SoftBank and Skild AI did not immediately respond to Reuters when asked for comment, while Nvidia declined to comment on the matter. A source familiar with the negotiations said some details could still change because the talks are fluid, though the goal is to complete the deal before Christmas. Another person close to the discussions said SoftBank was particularly impressed by Skild’s technology during pilot projects, which reinforced the company’s belief that software-driven robotics could define the next chapter of automation.
Robotics has become a centerpiece of SoftBank CEO Masayoshi Son’s strategic plans. In October, SoftBank acquired the robotics business of Swiss engineering group ABB in a $5.4 billion deal, adding to the portfolio that Son wants to build as part of a long-term robotics and automation push. The investment discussion around Skild AI fits that larger objective of gaining pole position in what Son expects to be the next major technology wave.
The funding effort comes at a moment when the U.S. government is also accelerating its attention on robotics. Commerce Secretary Howard Lutnick is holding meetings with industry CEOs to speed up development, and the Trump administration is weighing an executive order on robotics next year, according to Politico last week.
Policymakers see robotics as a strategic industry tied to productivity, supply-chain resilience, and national competitiveness, especially as manufacturing transitions toward more automated production architectures.
Skild AI introduced its first general-purpose AI model in July, presenting it as a system that can handle a wide variety of environments and tasks ranging from warehouse logistics to household chores. The company argues that robots powered by such models could become far more versatile, reducing the need for custom engineering approaches that have slowed adoption in many industries.
Investor excitement around Skild mirrors the broader surge in robotics funding this year as companies, governments, and chipmakers position themselves ahead of what they believe will be a transformative decade. Several countries are racing to establish dominance in humanoid robotics, and China recently warned that speculative activity in its own robotics sector had reached levels that risk creating a bubble, with more than 150 companies vying to launch humanoid robots.

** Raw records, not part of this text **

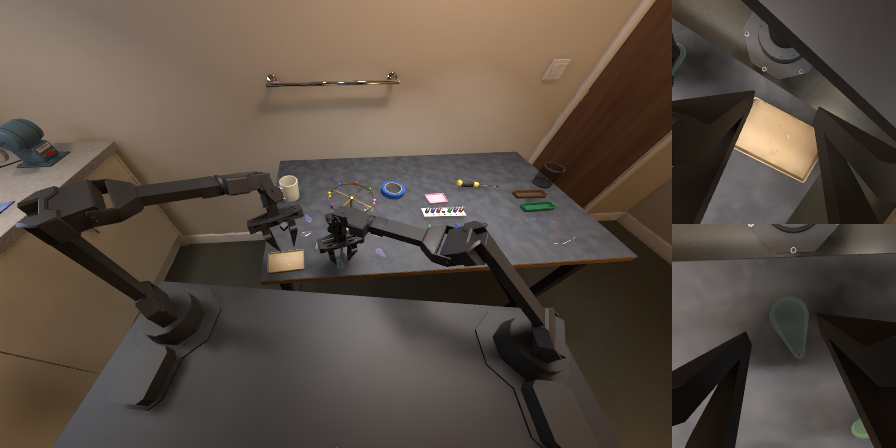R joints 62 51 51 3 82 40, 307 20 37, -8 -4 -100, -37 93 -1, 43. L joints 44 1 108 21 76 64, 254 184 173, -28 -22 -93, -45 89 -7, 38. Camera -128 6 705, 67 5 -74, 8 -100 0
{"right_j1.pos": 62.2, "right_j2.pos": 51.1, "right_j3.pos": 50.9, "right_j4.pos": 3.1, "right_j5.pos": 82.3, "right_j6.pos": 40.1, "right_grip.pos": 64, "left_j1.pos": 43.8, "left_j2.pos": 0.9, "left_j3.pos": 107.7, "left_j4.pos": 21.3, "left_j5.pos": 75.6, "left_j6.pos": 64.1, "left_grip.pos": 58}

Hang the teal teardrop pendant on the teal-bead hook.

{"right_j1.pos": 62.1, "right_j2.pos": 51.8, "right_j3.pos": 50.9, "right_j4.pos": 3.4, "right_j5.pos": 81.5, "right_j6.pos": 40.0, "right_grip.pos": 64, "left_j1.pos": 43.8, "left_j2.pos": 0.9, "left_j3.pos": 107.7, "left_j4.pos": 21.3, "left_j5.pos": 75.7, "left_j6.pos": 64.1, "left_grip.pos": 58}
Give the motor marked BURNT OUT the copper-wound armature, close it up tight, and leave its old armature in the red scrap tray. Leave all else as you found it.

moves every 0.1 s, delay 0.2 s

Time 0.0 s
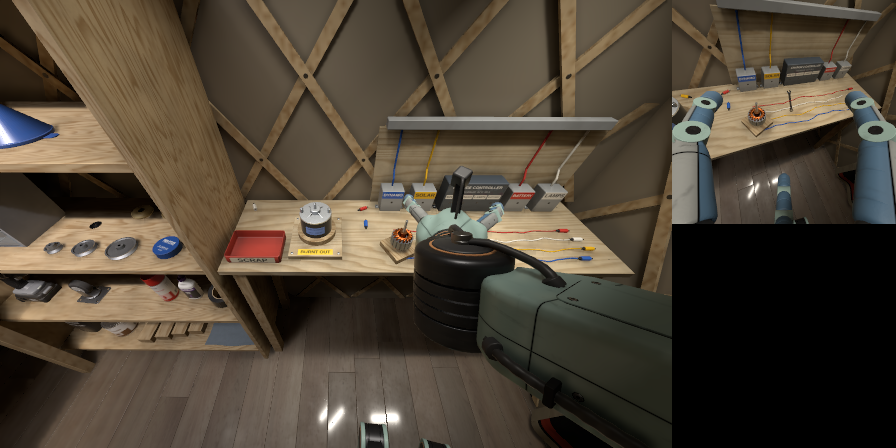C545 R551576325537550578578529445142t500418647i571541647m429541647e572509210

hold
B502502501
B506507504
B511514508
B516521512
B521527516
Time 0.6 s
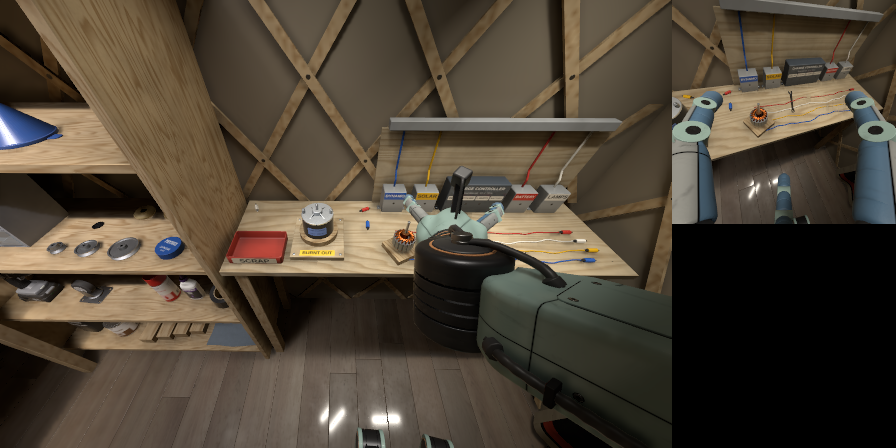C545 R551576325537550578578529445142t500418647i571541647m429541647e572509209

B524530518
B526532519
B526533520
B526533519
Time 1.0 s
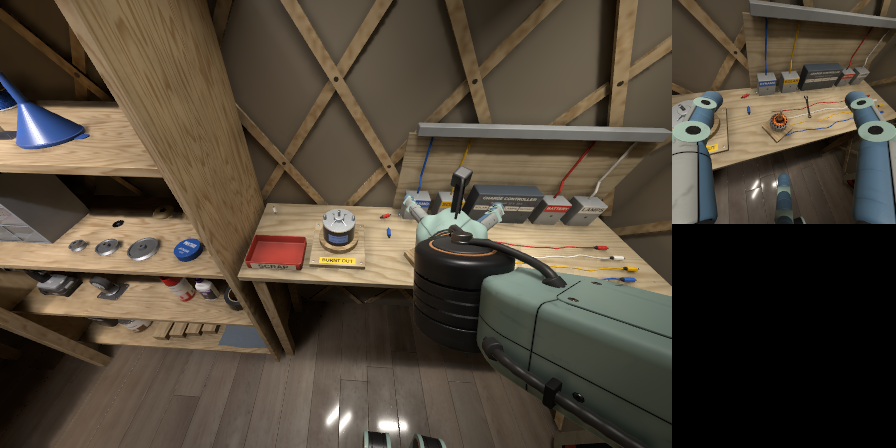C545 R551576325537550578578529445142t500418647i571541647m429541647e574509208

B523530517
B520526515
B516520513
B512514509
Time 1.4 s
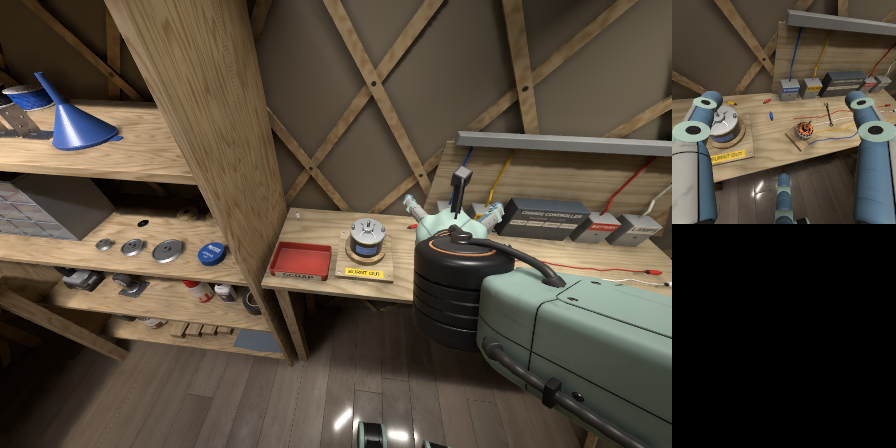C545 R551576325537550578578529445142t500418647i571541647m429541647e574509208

The competitive backdrop underscores why companies like SoftBank and Nvidia are moving quickly. Nvidia’s role is especially notable because the company has become the central supplier of the chips and compute infrastructure that power modern AI systems. Its interest in Skild fits its broader campaign to lock in the software and developer ecosystems that will rely on Nvidia hardware as humanoid systems evolve. For SoftBank, Skild represents an opportunity to strengthen its robotics strategy with software that can scale across multiple robot manufacturers and use cases.
If the round closes at the expected valuation, Skild AI would enter 2026 as one of the most valuable robotics software companies in the world, with backing from some of the most influential names in technology and venture capital. The challenge, as always, will be delivering on the promise of general-purpose robotics.